Figure 2. Relation between eDNA concentration and library yield.

Library yield is shown on the primary axis and eDNA concentration and flow are shown on the secondary axis, with samples sorted by increasing library yield. Samples are grouped subjectively into three categories of library strength. The red horizontal line corresponds to an initial total DNA concentration of 5 ng/µL, as a reference. Samples greater than 2 ng/µL were diluted to that value prior to the 12S preamplification reaction.

Figure 3. Heat map of taxon abundance by sample.

Rows represent detected taxa and columns represent water samples with at least 1,500 12S sequence counts. Samples are arbitrarily sorted by increasing site number and then by sample date, and are unlabeled for image clarity. Color intensity in each cell is scaled by percentile from 0 (no color) to 100% (darkest color) and four potential contaminant species were removed (see Methods). Taxa are ordered by total prevalence above the threshold and then alphabetically. (A) Heat map based on raw counts. (B) Heat map based on scaled log-ratio compositions with a minimum taxon proportion of 0.1% imposed prior to transformation.
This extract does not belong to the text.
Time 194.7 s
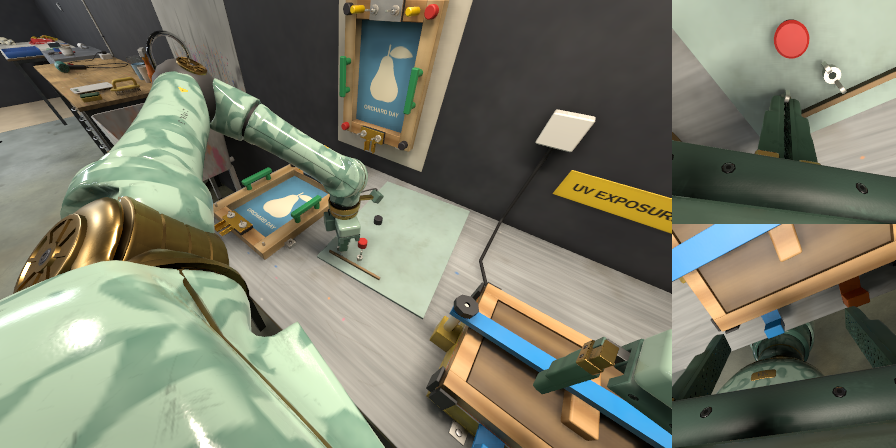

Figure 4. Taxon proportions in technical replicates correlate well overall but exhibit a strong dropout effect.

(A) Each point represents scaled log-ratio compositions of individual taxa in two replicates of a single biological sample. Points are pooled across the eight technical replicate pairs (of 12 total) that had at least 1,500 counts per library. (B) Histogram of scaled log-ratio compositions of taxa that were detected in one replicate but not the second. (C) Histogram of mean scaled log-ratio compositions of taxa that were detected in both replicates.

Figure 5. Outlier taxa with respect to average eDNA composition.
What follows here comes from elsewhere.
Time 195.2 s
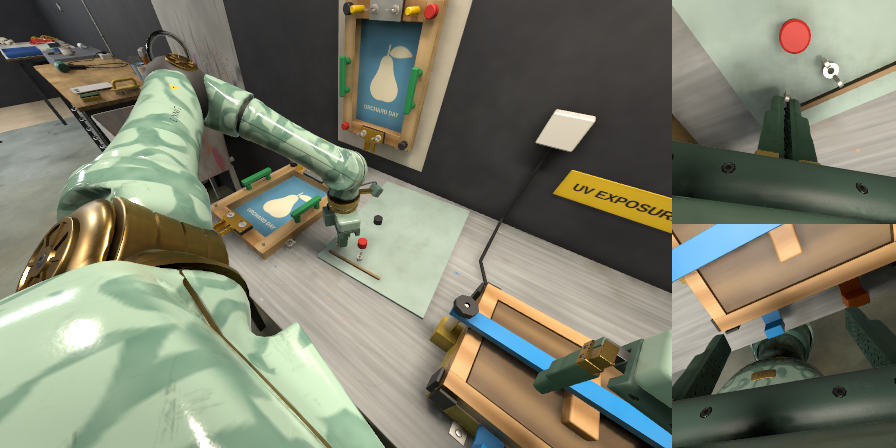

Scaled log-ratio compositions were averaged across all biological samples with at least 1,500 total counts in which the taxon was present at 0.1% or more. Moxostoma anisurum has notably higher average composition than the majority of taxa, whereas the CYPRINID3 bin has notably lower average composition.

Figure 6. Catch per unit effort (CPUE) correlates with eDNA composition.

CPUE was scaled to a total of 100% across all taxa and then log transformed. Scaled log-ratio compositions were summed across all samples in which the taxon was detected at 0.1% or greater

Figure 7. Among-sample similarity in eDNA composition.

Color scale represents pairwise values of Spearman’s rank correlation coefficient and the order of samples is based on clustering by Ward’s method. Technical replicate pairs are marked by matching colored boxes. Taxa with a prevalence of less than four samples at a minimum abundance of 0.1% (prior to transformation) were excluded.

Figure 8. Per-taxon changes in average eDNA composition above and below the Hogansburg Dam, NY, USA.

Averages are of five biological replicates at each site, and only taxa detected in at least two of the five sampling events at a single site were included. Asterisks indicate zero detections above the 0.1% threshold for that taxon at the corresponding site. Taxa are sorted by average log-ratio composition at site 3 (below the dam), in descending order.

Figure 9. Haplotype distribution for two groups of taxa show shifts coincident with the Hogansburg Dam, NY, USA.

Samples with greater than 1,500 total counts are shown ordered from downstream to upstream, by sampling date, with the dam location marked by a red line. For samples with technical replicates, only the replicate with the highest total counts is shown. Values are shown as proportion of counts for equivalence of scale across samples. (A) Shows four Etheostoma bins, including Etheostoma haplotype 1 (Etheostoma H1) which is of uncertain taxonomy but is closest by edit distance to E. nigrum (see text for details). (B) Shows aggregate values obtained for reference sequences of Ictalurus punctatus and for the novel haplotype attributed to that species (Ictalurus punctatus H1).